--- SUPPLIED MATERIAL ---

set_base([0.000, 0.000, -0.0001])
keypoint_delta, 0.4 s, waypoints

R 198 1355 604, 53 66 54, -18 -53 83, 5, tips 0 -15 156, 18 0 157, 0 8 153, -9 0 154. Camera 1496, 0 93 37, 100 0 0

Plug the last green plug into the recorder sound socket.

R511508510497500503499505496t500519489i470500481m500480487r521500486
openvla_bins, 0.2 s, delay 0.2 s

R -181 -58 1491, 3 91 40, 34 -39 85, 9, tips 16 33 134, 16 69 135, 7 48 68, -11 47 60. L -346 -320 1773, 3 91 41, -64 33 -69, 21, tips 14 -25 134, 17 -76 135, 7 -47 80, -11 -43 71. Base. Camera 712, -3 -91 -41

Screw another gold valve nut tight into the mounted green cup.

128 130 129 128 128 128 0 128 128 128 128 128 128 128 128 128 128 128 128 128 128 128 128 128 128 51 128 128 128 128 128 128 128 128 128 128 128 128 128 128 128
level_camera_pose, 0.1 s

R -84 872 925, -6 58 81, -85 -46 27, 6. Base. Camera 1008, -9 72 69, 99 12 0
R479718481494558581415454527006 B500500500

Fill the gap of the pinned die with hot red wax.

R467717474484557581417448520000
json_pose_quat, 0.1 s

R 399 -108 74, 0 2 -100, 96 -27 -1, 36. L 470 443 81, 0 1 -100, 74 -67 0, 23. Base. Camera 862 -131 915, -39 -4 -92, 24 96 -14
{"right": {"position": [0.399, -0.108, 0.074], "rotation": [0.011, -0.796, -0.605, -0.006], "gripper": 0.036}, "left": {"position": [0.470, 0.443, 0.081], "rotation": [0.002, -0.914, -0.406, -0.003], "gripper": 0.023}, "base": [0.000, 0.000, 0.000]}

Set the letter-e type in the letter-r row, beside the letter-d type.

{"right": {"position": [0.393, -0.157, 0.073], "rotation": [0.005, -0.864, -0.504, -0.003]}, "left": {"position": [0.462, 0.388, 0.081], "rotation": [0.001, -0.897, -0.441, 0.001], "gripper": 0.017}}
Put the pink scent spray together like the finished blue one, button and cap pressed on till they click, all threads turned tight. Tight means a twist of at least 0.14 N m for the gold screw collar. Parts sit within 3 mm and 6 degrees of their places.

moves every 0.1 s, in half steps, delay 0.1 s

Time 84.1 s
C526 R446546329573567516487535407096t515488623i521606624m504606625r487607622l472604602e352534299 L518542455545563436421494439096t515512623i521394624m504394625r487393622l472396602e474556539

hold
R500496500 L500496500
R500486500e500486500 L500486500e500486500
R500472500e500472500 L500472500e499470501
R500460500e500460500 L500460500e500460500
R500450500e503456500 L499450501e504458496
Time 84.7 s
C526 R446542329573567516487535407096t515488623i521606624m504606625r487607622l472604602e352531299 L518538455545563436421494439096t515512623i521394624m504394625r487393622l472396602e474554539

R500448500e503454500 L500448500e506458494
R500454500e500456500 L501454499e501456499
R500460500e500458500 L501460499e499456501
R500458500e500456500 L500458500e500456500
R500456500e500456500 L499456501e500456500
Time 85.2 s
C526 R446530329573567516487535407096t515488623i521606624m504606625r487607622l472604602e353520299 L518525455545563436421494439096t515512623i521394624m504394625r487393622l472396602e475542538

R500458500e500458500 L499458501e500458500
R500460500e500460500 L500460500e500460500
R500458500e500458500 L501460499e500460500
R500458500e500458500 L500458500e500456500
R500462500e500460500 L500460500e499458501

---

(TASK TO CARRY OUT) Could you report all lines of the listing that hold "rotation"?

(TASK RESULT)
{"right": {"position": [0.399, -0.108, 0.074], "rotation": [0.011, -0.796, -0.605, -0.006], "gripper": 0.036}, "left": {"position": [0.470, 0.443, 0.081], "rotation": [0.002, -0.914, -0.406, -0.003], "gripper": 0.023}, "base": [0.000, 0.000, 0.000]}
{"right": {"position": [0.393, -0.157, 0.073], "rotation": [0.005, -0.864, -0.504, -0.003]}, "left": {"position": [0.462, 0.388, 0.081], "rotation": [0.001, -0.897, -0.441, 0.001], "gripper": 0.017}}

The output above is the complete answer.